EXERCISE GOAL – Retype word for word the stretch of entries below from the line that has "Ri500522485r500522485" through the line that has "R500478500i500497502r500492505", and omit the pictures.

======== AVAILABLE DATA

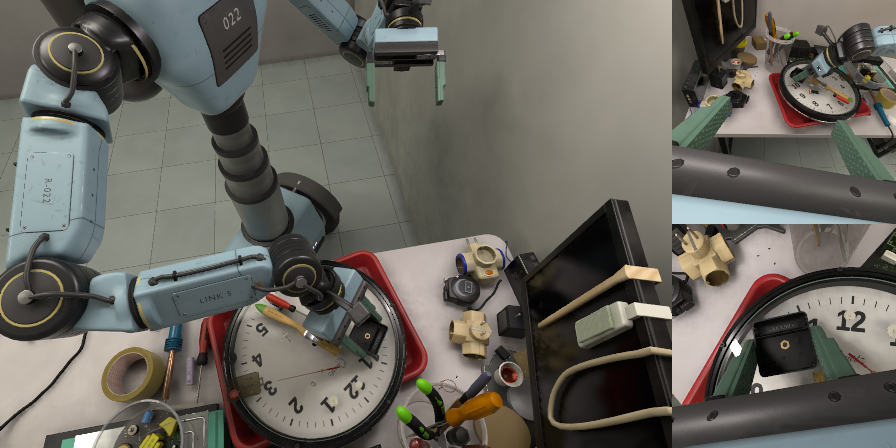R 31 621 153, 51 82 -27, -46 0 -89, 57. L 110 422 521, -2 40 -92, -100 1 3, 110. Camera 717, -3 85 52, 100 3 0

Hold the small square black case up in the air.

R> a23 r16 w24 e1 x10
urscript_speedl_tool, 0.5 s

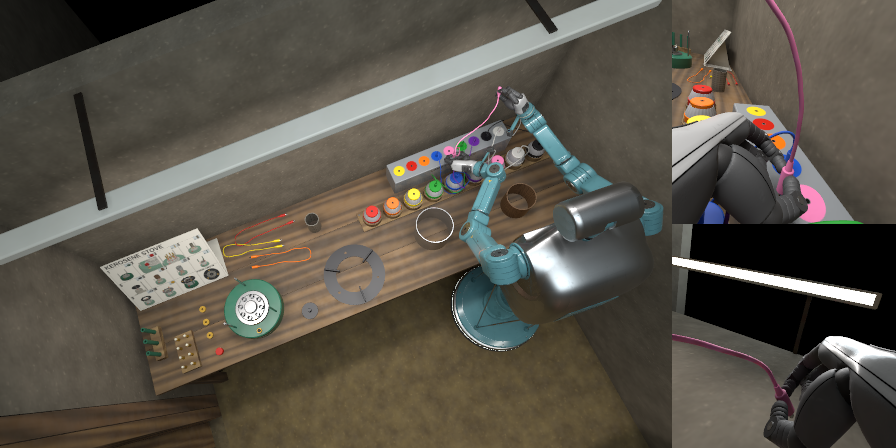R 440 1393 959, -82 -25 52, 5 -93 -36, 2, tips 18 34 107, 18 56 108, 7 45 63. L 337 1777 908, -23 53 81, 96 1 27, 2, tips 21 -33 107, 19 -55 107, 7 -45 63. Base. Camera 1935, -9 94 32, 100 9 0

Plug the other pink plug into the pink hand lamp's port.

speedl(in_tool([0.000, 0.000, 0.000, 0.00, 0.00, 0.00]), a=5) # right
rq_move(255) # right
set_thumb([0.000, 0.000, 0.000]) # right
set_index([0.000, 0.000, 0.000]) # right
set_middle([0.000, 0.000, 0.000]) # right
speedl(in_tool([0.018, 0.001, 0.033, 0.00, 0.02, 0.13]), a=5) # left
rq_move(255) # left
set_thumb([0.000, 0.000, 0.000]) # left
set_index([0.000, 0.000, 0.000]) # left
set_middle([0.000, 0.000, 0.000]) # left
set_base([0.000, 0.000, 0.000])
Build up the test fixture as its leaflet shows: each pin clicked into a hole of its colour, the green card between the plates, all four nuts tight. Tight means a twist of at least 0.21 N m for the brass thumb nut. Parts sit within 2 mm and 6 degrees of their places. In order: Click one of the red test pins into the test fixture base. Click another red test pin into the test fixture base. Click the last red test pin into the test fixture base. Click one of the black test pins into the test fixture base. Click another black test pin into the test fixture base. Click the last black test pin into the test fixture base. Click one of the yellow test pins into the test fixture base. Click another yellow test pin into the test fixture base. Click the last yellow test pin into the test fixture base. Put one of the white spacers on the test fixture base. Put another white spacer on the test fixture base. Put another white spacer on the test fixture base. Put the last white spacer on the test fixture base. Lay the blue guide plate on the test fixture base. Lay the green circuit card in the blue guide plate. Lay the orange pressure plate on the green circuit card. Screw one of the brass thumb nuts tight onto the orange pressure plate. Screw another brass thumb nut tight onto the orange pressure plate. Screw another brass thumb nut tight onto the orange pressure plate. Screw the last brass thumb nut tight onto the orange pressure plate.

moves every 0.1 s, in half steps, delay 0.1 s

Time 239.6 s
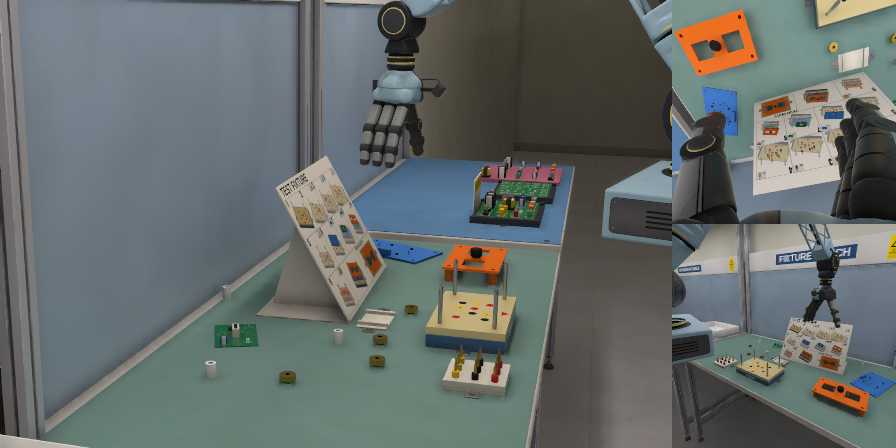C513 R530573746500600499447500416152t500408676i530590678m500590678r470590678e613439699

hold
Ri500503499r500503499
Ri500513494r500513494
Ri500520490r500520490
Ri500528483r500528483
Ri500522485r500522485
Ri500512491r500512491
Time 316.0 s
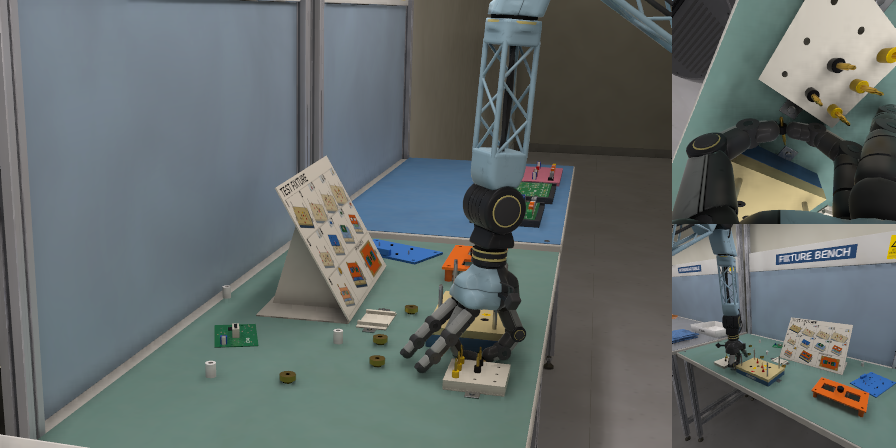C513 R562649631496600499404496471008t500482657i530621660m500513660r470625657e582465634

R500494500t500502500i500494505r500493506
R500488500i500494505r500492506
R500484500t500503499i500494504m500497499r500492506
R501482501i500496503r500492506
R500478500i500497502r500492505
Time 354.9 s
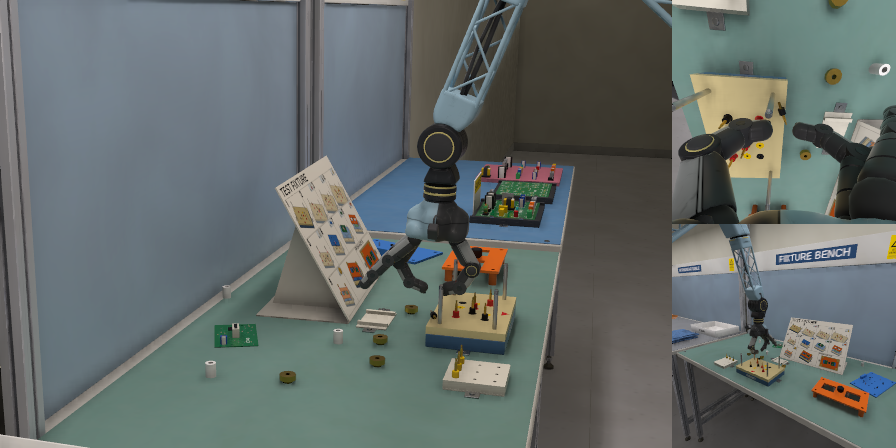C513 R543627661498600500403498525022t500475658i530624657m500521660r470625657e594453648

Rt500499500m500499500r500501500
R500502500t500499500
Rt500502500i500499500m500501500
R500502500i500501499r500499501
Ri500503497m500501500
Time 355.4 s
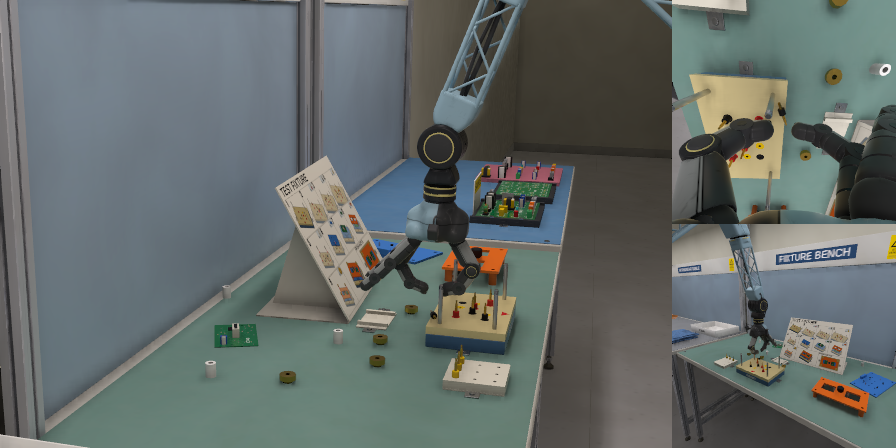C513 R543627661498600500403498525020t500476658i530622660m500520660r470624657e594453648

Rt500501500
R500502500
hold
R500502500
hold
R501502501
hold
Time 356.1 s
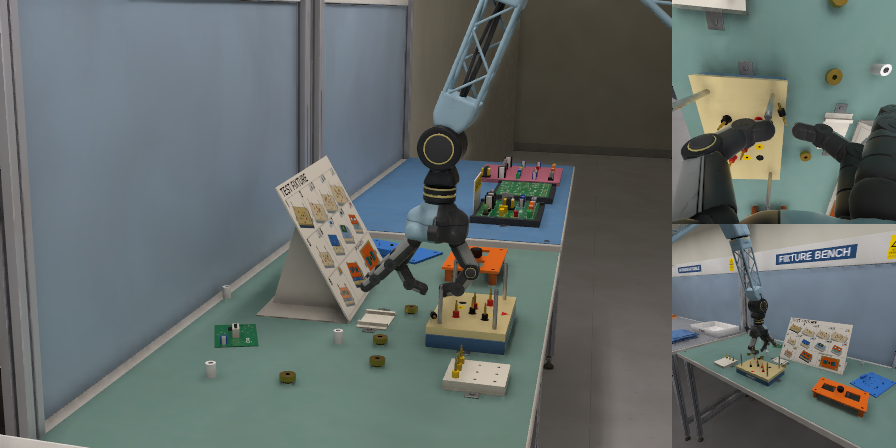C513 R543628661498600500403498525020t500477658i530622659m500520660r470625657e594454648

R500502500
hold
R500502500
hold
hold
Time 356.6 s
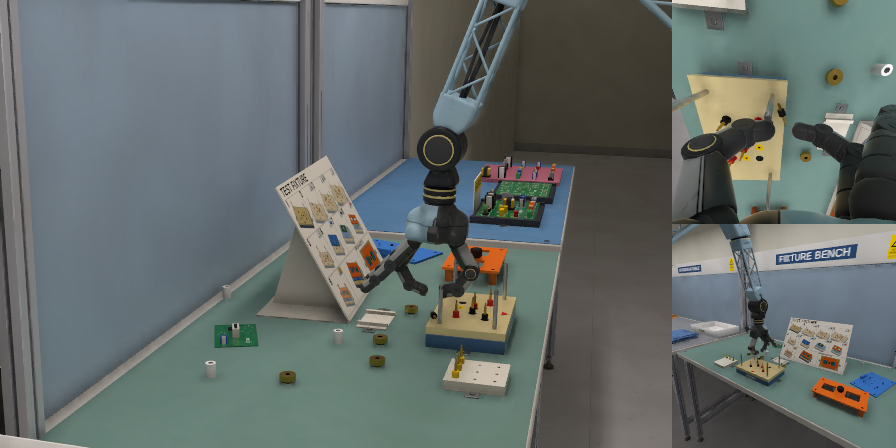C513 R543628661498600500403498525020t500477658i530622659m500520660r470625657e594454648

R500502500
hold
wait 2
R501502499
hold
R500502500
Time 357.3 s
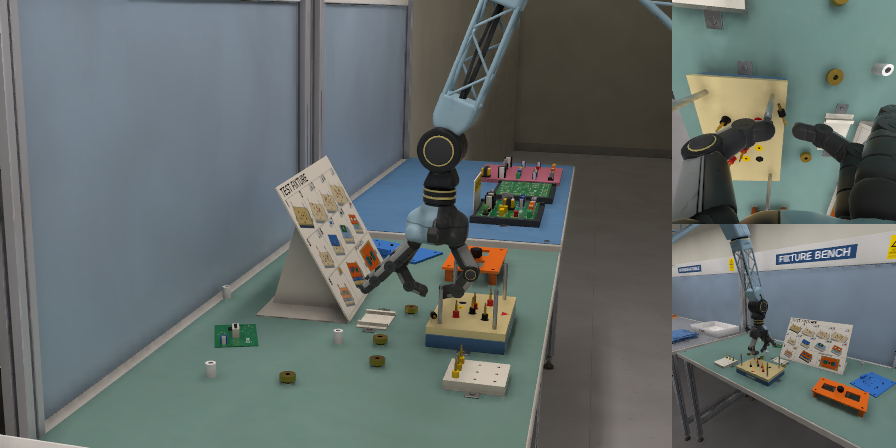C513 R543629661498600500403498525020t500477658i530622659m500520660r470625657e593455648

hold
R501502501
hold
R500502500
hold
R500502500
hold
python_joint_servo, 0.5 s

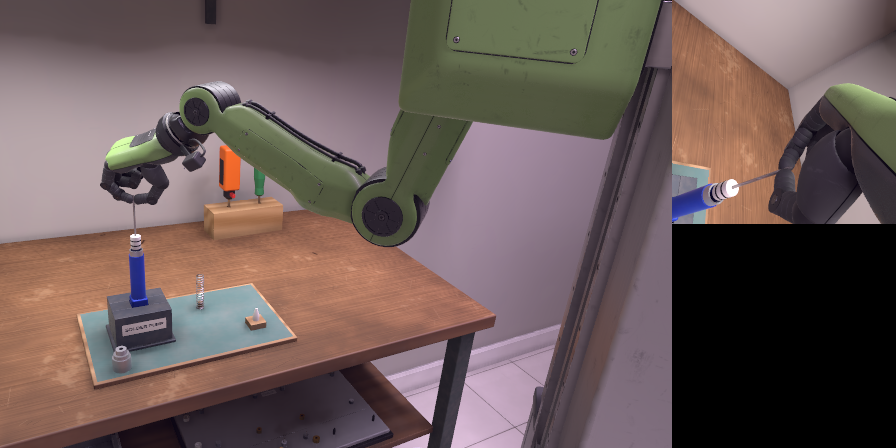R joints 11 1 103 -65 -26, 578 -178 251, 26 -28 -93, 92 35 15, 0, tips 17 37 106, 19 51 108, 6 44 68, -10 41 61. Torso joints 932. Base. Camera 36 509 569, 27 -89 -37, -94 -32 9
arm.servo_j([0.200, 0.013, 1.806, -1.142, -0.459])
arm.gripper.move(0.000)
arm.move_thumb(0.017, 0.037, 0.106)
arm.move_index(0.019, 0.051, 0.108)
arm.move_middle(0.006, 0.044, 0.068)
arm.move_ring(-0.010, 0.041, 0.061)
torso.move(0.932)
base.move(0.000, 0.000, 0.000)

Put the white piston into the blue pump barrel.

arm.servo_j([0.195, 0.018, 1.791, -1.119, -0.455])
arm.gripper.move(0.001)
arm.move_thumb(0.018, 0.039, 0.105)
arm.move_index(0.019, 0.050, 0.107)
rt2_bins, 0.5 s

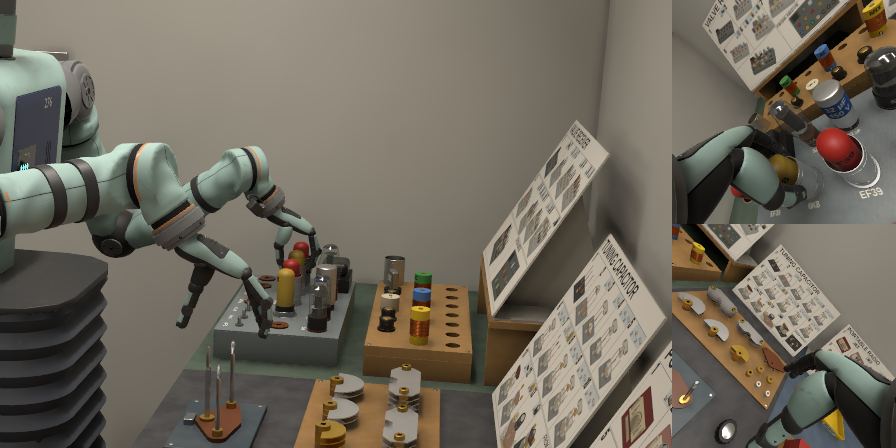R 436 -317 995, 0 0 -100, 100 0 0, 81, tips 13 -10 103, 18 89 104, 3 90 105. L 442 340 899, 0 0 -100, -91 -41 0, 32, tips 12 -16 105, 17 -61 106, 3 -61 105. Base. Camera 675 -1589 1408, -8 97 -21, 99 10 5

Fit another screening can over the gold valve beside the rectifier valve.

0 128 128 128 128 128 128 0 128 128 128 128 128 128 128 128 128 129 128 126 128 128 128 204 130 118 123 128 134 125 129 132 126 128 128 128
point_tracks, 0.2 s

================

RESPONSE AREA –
Ri500522485r500522485
Ri500512491r500512491
Time 316.0 s
C513 R562649631496600499404496471008t500482657i530621660m500513660r470625657e582465634

R500494500t500502500i500494505r500493506
R500488500i500494505r500492506
R500484500t500503499i500494504m500497499r500492506
R501482501i500496503r500492506
R500478500i500497502r500492505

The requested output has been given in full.